Analyzing the Life-Cycle of a News Story
Updated: February 11, 2010
Each video shows an example of the data analysis process for the set of articles (e.g. news, blogs, or tweets) corresponding to a specific story within the Thoora platform. Green markers show individual articles, placed on the date at which they originate. The green bars show the total number of articles received at a specific date. Using signal processing and statistical analysis, the platform automatically detects events of interest in the timeline of the story. These stand out as large blue peaks. Additionally, each separate event is modeled in terms of its importance and duration (this is depicted by red curves, one for each event).
Video1
A much more complex (and more common) case. Here the events are not clearly separated, and the task of identifying relevant developments is challenging.
see this story
Video2
Shows a story with two major events.
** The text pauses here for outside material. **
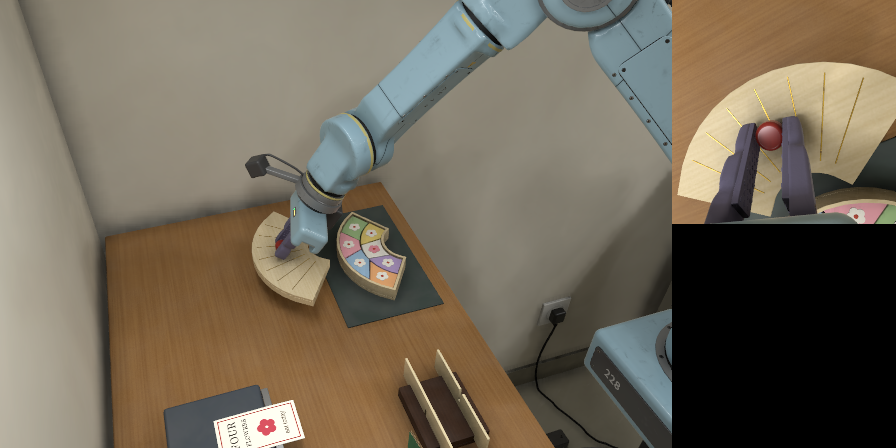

Unlike the previous case, here each event consists of a group of documents distributed more widely over time. Still the platform is able to determine the location and extent of the two relevant developments in this story.
see this story
Video3
Shows a recent story with several noteworthy events, well separated in time. This is a reasonably straightforward case illustrating the above idea.
see this story
The most important property of our data analysis process is that it determines whether an event is meaningful in a probabilistic way, i.e. it is not enough for the platform to find a large bar indicating a large number of incoming articles. Instead, all data is examined, and the relevance of each article is considered in terms of previous and following events.
This kind of processing is useful for identifying the components that form a story's timeline, for identifying important articles for each of the principal events, and for studying the evolution of a story over time.